Summary

Procedural generation (PCG) uses algorithms rather than hand-authoring to create game content — terrain, flora, dungeons, textures, music, and more. The goal is content that is varied, scalable, and feels organic without requiring an artist or designer to manually produce every instance. The core tools are probability distributions, noise functions, recursive grammars, and simulation rules. Yannakakis and Togelius treat PCG as one of the central AI-in-games pillars, not merely as a content trick. (Yannakakis and Togelius, Artificial Intelligence and Games, see source-ai-and-games)

PCG offers: enhanced replayability, reduced development time and costs, and the capacity to generate vast diverse game worlds. Modern PCG increasingly uses ML (PCGML) for more dynamic content generation.

(Shiffman, The Nature of Code, Chs. 0, 8, see source-nature-of-code; Prof Charles, CRE341 Wk 6.1, see source-cre341-lectures)

Unity/C# translation note

Most Nature of Code procedural examples are written in JavaScript with p5.js, where drawing and simulation happen inside one lightweight draw() loop. In Unity, the algorithm stays the same, but the implementation usually shifts into Update(), a coroutine, or a grid/texture workflow. So the important translation is not syntax-for-syntax. It is:

  • keep the same simulation rule
  • separate data update from rendering
  • use Unity’s own drawing surface such as sprites, Texture2D, Tilemap, or meshes

For the current Unity route through this material, see overview-unity-nature-of-code-examples and the random-walk example at RandomWalker2D.cs.


PCG history

  • Elite (1984) — Guinness World Record for first use of procedural generation in a video game; generated eight 3D galaxies each containing 256 procedurally generated star systems
  • Daggerfall (1996) — 161,600 km² of explorable terrain via procedural generation
  • Roguelikes — influenced by Dungeons & Dragons; PCG dungeons with rooms, corridors, monsters, and treasure; conserved memory and increased replayability with unique layouts per playthrough

(Prof Charles, CRE341 Wk 6.1, citing Guinness World Records 2023)

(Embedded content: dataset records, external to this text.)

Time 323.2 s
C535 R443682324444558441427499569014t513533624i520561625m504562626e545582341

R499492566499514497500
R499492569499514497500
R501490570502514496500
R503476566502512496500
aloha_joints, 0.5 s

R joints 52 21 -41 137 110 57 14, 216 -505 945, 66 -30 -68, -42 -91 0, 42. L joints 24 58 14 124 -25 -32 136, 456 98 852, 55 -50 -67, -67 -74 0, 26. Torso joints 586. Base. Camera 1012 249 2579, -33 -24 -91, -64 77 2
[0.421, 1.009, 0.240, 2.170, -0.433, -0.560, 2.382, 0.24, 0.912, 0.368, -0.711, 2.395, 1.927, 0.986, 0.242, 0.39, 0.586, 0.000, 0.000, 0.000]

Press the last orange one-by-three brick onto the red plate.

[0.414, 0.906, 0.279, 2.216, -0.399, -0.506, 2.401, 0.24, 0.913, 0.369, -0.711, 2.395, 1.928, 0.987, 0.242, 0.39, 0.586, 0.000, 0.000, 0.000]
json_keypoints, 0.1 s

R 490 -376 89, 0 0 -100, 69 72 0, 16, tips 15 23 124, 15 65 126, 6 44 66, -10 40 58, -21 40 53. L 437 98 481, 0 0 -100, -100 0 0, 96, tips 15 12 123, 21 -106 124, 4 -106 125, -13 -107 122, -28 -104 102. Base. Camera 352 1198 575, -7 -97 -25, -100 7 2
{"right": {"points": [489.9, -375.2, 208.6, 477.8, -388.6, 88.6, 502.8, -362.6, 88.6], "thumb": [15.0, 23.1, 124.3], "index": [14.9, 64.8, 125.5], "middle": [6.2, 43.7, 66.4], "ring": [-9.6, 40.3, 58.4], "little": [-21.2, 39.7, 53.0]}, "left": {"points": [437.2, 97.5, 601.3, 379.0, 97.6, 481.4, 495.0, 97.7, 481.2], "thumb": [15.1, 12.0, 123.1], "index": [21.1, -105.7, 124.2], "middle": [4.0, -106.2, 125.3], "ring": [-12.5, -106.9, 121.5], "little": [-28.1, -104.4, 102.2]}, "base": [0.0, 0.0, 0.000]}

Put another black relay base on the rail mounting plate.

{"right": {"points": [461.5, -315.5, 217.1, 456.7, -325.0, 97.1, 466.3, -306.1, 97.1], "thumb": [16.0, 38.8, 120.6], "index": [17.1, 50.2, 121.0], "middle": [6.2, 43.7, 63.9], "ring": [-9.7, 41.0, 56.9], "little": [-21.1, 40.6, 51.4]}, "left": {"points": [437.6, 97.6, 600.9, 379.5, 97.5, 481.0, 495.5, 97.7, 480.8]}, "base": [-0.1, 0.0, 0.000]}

Randomness — the starting point

All procedural generation starts with controlled randomness. Plain uniform random (Random.Range in Unity, random() in p5.js) produces every value with equal probability. This is appropriate for dice rolls and shuffles but produces unnatural results for motion and texture — nature clusters around means, varies smoothly over space, and rarely visits extremes.


Probability distributions

Gaussian (normal) distribution

Values cluster around a mean (μ) with spread controlled by standard deviation (σ):

  • 68% of values within 1σ
  • 95% within 2σ
  • 99.7% within 3σ
// Unity — Gaussian via Box-Muller transform
float GaussianRandom(float mean, float stdDev)
{
    float u1 = 1f - Random.value;
    float u2 = 1f - Random.value;
    float z  = Mathf.Sqrt(-2f * Mathf.Log(u1)) * Mathf.Sin(2f * Mathf.PI * u2);
    return mean + stdDev * z;
}

Use for: particle sizes, NPC attribute generation, spawn spread, weapon recoil.

Monte Carlo accept-reject

Generate custom arbitrary distributions by sampling a candidate value and accepting it with a probability equal to a qualifying function evaluated at that point:

float AcceptReject()
{
    while (true)
    {
        float r1 = Random.value;         // candidate x
        float r2 = Random.value;         // qualifying draw
        float p  = r1 * r1;              // e.g. quadratic — higher values more likely
        if (r2 < p) return r1;
    }
}

Use for: procedural loot tables biased toward middle values, terrain slope distributions, encounter rarity curves.


Perlin noise

Ken Perlin developed this function in 1983 for Tron’s procedural textures; it won an Academy Award for technical achievement. Unlike uniform random, noise returns values that are smooth and correlated — nearby positions in noise space return nearby values.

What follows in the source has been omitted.